Single by King Princess

from the EP Make My Bed
- Released: April 13, 2018
- Genre: Pop
- Length: 3:27
- Label: Columbia; Zelig;

King Princess singles chronology
| "1950" (2018) | "Talia" (2018) | "Pussy Is God" (2018) |

Music video
- "Talia" on YouTube

= Talia (song) =

2018 single by King Princess

"Talia" is a single recorded by American singer-songwriter King Princess. It was released on April 13, 2018, by Zelig Recordings as the second single from her debut extended play Make My Bed. The song has been described by MTV as "a quintessential song about heartbreak, as the singer calls out to someone long gone and out of reach". King Princess has said that Talia was her way of dealing with heartbreak.

==Music video==
The music video was released over a month after the initial release of the song and as of January 2022, it had amassed over 9.7 million views. The video was directed by Clare Gillen. The video features King Princess rolling around and caressing a sex doll. The video has been described as: "an emotional stand-in as King Princess gnaws and smokes her way through losing someone special." Amandla Stenberg who worked on the video as a colorist has said: "[the doll is] kind of ironic, self-aware idea of a sex doll, something that's generally discarded and abused by men.

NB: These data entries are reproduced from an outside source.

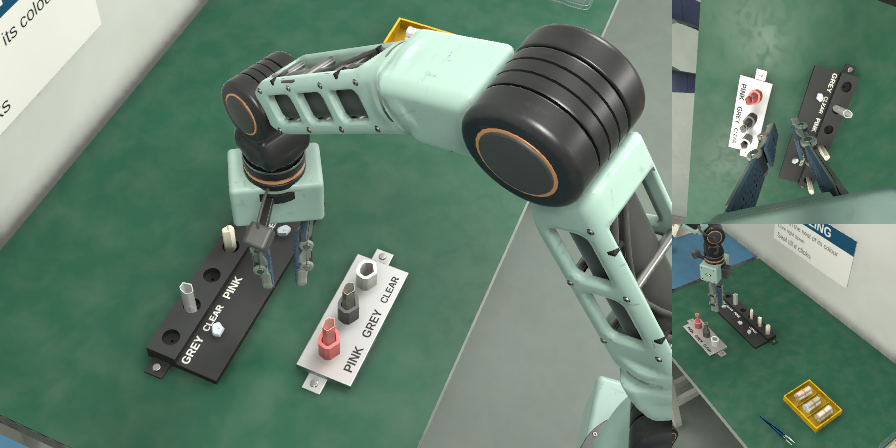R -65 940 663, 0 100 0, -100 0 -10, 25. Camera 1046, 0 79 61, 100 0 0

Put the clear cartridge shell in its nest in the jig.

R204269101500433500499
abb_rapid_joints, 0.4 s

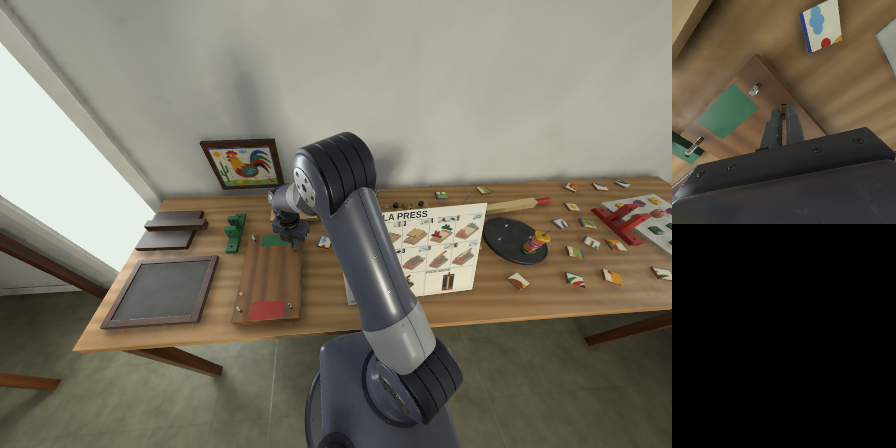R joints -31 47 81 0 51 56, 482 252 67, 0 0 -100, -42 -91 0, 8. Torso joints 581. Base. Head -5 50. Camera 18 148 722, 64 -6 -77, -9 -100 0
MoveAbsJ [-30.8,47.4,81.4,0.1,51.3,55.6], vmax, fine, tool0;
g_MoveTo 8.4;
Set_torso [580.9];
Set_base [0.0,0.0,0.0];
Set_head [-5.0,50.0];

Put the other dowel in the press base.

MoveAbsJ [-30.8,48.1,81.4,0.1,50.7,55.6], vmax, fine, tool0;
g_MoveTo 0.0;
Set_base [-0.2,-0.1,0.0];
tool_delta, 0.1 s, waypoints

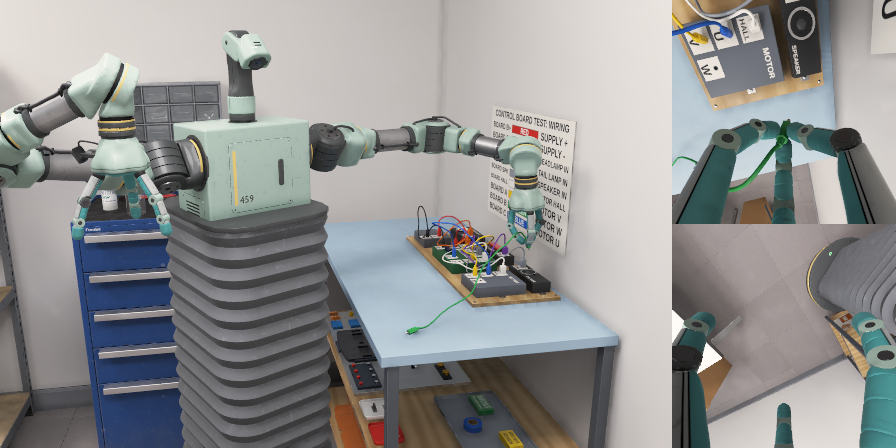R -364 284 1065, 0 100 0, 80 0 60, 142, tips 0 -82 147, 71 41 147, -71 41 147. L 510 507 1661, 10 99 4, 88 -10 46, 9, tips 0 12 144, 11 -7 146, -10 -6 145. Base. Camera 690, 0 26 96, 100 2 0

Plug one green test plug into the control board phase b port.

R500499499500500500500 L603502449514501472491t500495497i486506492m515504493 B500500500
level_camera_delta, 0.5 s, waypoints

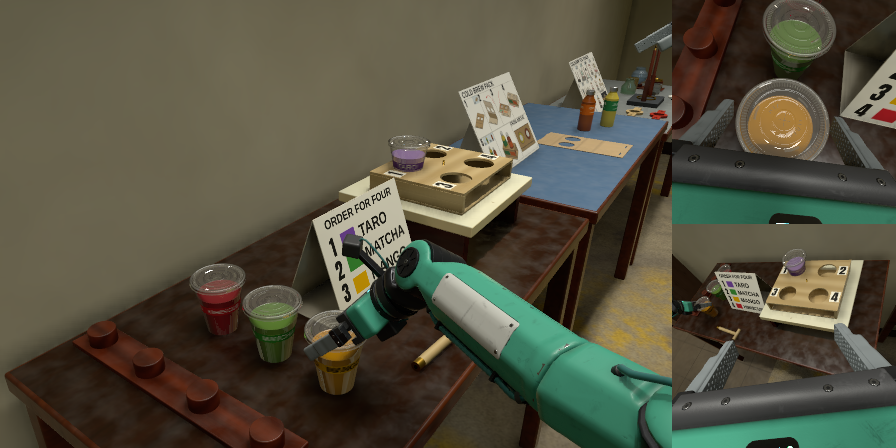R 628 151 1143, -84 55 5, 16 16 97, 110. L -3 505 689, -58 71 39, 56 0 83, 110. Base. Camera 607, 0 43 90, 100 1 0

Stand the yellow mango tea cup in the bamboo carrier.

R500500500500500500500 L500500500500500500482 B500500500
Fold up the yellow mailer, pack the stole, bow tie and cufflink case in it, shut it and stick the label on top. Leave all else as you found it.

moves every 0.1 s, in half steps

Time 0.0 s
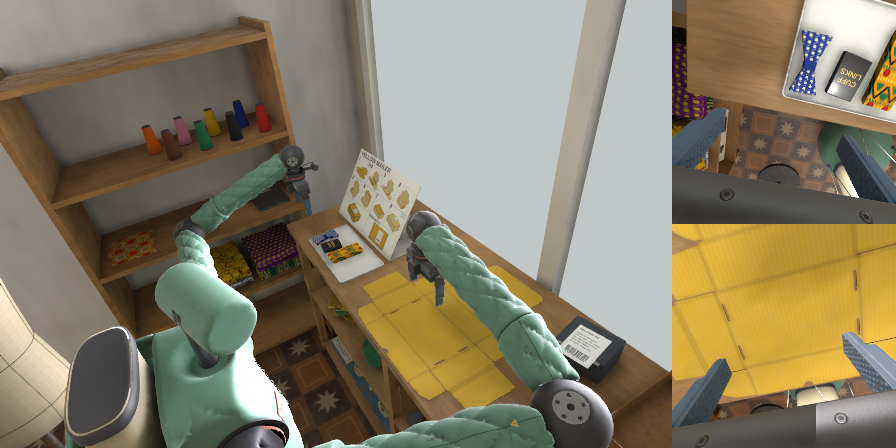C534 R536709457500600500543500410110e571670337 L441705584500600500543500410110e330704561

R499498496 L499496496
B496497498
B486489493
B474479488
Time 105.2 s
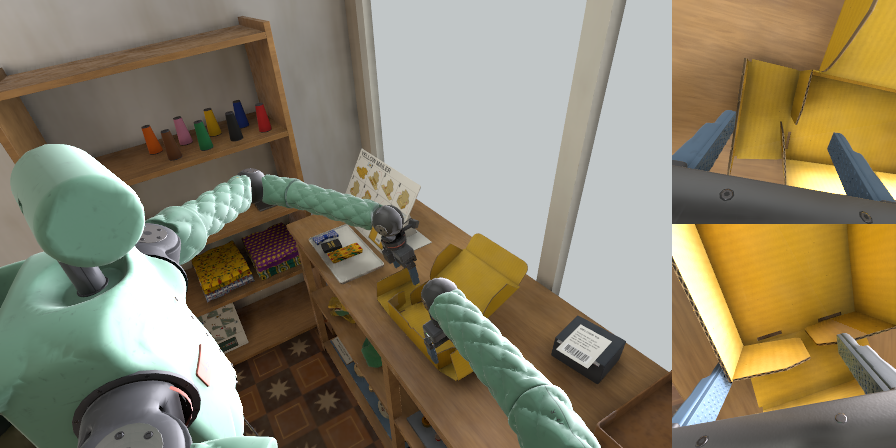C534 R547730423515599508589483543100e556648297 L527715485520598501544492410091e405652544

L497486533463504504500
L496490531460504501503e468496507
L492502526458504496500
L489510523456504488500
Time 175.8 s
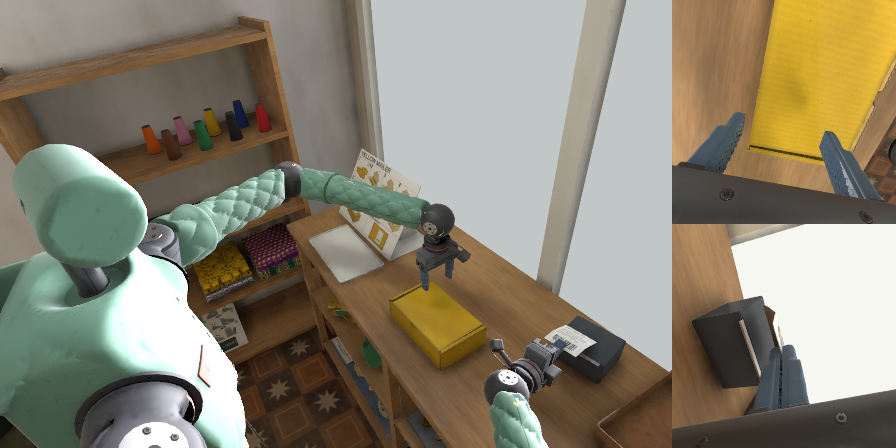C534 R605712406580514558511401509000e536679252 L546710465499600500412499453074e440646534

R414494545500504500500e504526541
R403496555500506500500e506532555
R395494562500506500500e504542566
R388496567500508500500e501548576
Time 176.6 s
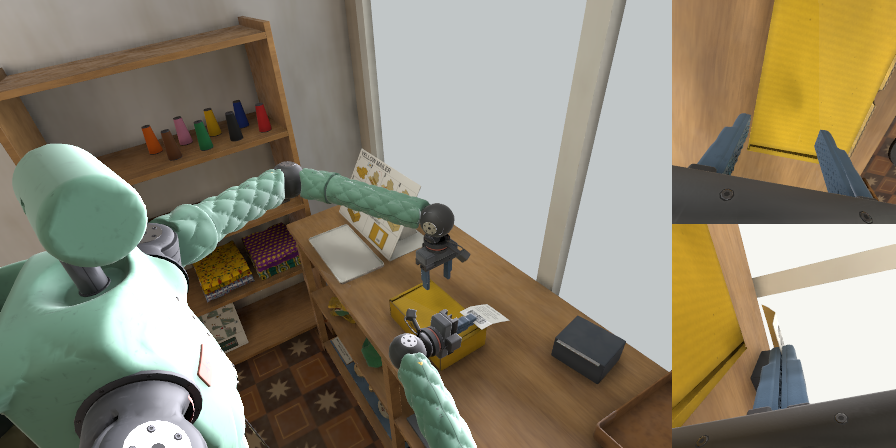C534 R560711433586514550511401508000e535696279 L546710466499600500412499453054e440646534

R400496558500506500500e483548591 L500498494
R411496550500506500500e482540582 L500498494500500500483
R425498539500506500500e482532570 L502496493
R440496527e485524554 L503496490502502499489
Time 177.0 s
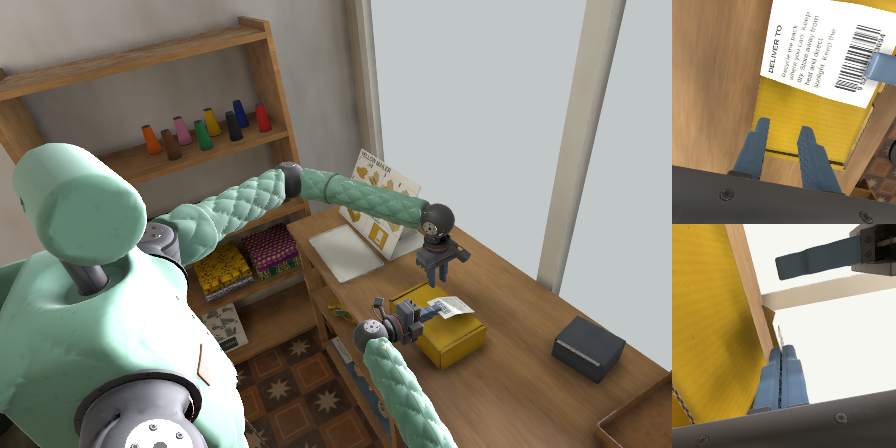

But you get to see a gay girl treating it with love and respect."

==In other media==
"Talia" was featured in the film Mainstream (2020) starring Andrew Garfield and Maya Hawke.

==Personnel==
Credits adapted from Tidal.

- King Princess – production, composing, lyrics, associated performer, bass, guitar, keyboard, programmer, synthesizer
- Mike Malchicoff – production, recording engineer
- David Baker – assistant engineer
- David Kutch – mastering engineer
- Rob Kinelski – mixing engineer

==Certifications==

Certifications for "Talia"
| Region | Certification | Certified units/sales |
| Australia (ARIA) | Gold | 35,000^{‡} |
| New Zealand (RMNZ) | Gold | 15,000^{‡} |
^{‡} Sales+streaming figures based on certification alone.